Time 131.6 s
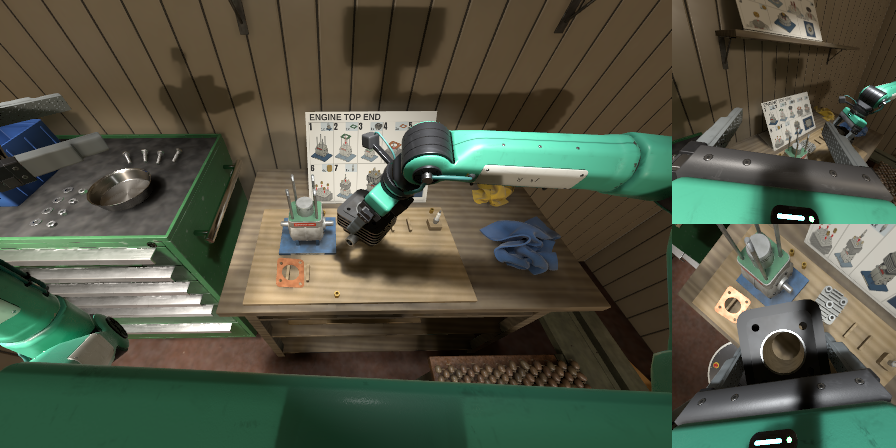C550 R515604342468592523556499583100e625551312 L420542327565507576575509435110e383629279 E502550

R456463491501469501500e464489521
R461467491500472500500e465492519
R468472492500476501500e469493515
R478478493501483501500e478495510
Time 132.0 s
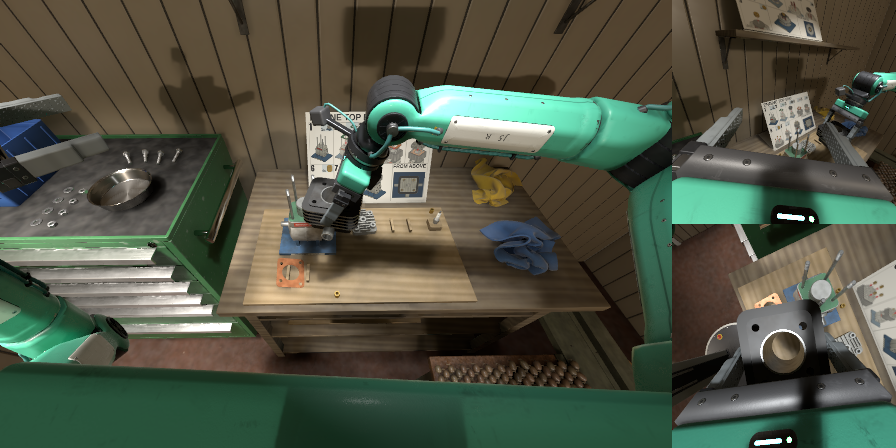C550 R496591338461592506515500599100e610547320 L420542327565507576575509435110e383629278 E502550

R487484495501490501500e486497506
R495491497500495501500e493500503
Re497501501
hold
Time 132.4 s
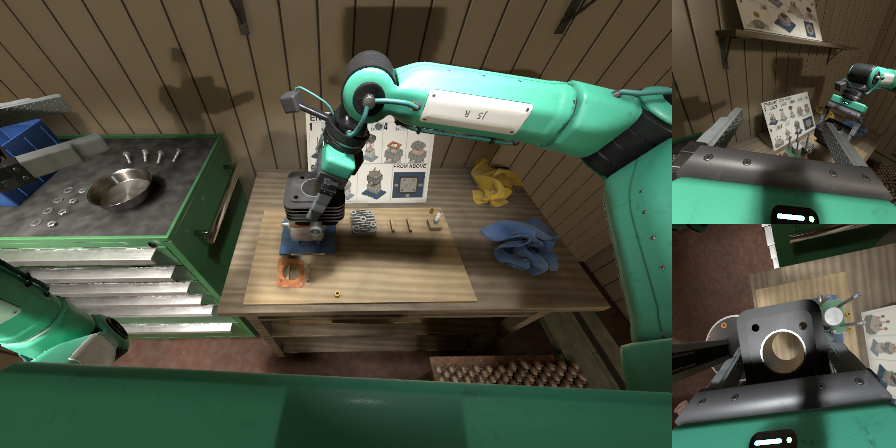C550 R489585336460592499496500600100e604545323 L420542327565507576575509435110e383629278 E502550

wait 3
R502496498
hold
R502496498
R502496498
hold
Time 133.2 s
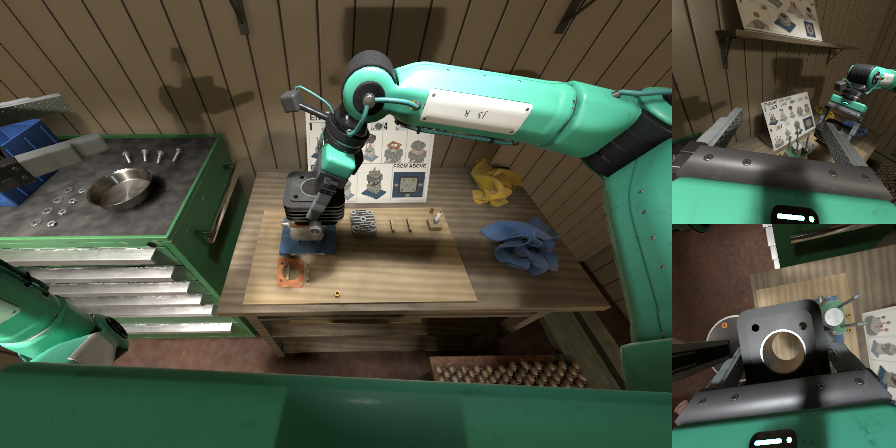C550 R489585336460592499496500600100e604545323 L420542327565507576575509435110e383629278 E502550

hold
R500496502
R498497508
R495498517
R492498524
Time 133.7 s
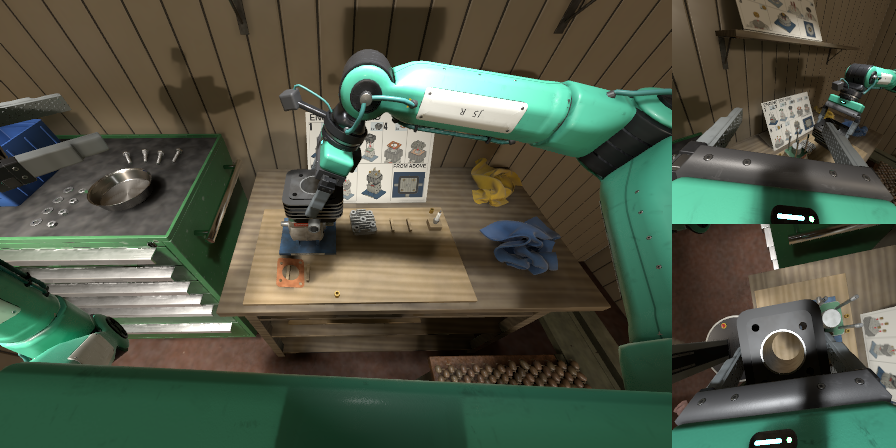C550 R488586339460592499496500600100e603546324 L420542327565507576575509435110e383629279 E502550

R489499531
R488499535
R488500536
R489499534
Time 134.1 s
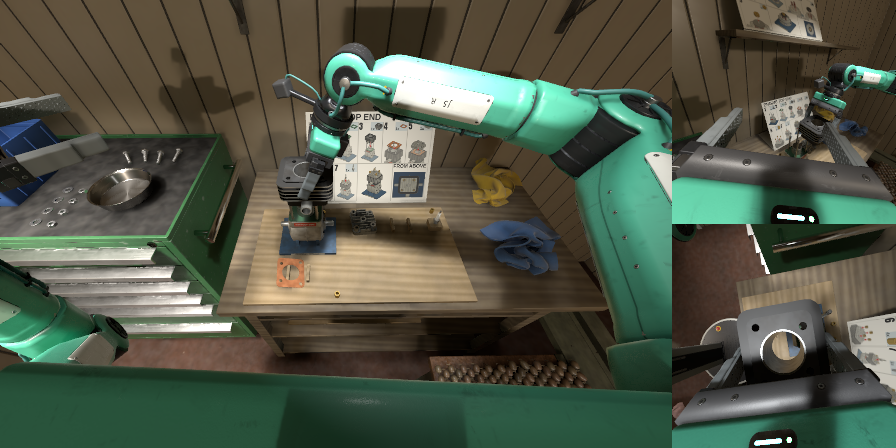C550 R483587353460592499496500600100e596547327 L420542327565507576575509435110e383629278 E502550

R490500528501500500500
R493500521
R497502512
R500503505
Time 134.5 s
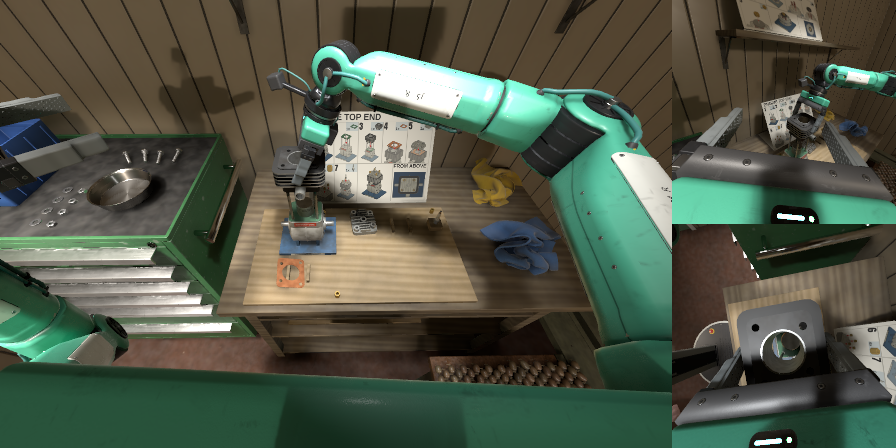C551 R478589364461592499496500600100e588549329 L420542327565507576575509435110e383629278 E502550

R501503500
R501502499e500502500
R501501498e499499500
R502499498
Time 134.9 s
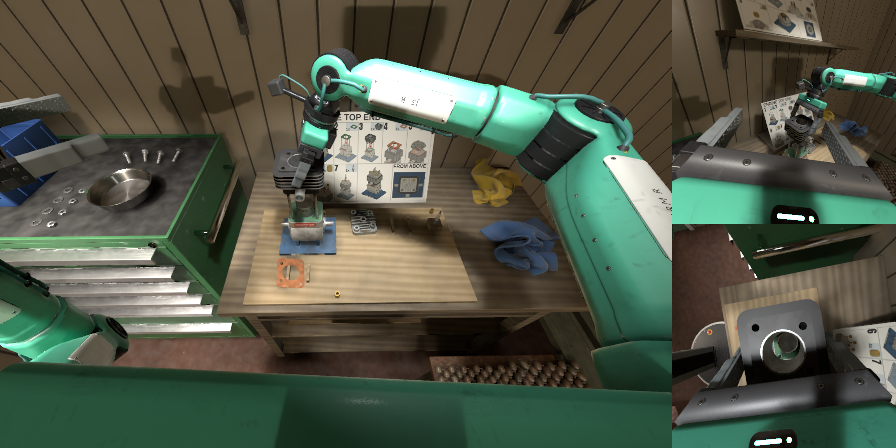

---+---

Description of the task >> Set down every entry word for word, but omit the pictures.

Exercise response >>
Time 131.6 s
C550 R515604342468592523556499583100e625551312 L420542327565507576575509435110e383629279 E502550

R456463491501469501500e464489521
R461467491500472500500e465492519
R468472492500476501500e469493515
R478478493501483501500e478495510
Time 132.0 s
C550 R496591338461592506515500599100e610547320 L420542327565507576575509435110e383629278 E502550

R487484495501490501500e486497506
R495491497500495501500e493500503
Re497501501
hold
Time 132.4 s
C550 R489585336460592499496500600100e604545323 L420542327565507576575509435110e383629278 E502550

wait 3
R502496498
hold
R502496498
R502496498
hold
Time 133.2 s
C550 R489585336460592499496500600100e604545323 L420542327565507576575509435110e383629278 E502550

hold
R500496502
R498497508
R495498517
R492498524
Time 133.7 s
C550 R488586339460592499496500600100e603546324 L420542327565507576575509435110e383629279 E502550

R489499531
R488499535
R488500536
R489499534
Time 134.1 s
C550 R483587353460592499496500600100e596547327 L420542327565507576575509435110e383629278 E502550

R490500528501500500500
R493500521
R497502512
R500503505
Time 134.5 s
C551 R478589364461592499496500600100e588549329 L420542327565507576575509435110e383629278 E502550

R501503500
R501502499e500502500
R501501498e499499500
R502499498
Time 134.9 s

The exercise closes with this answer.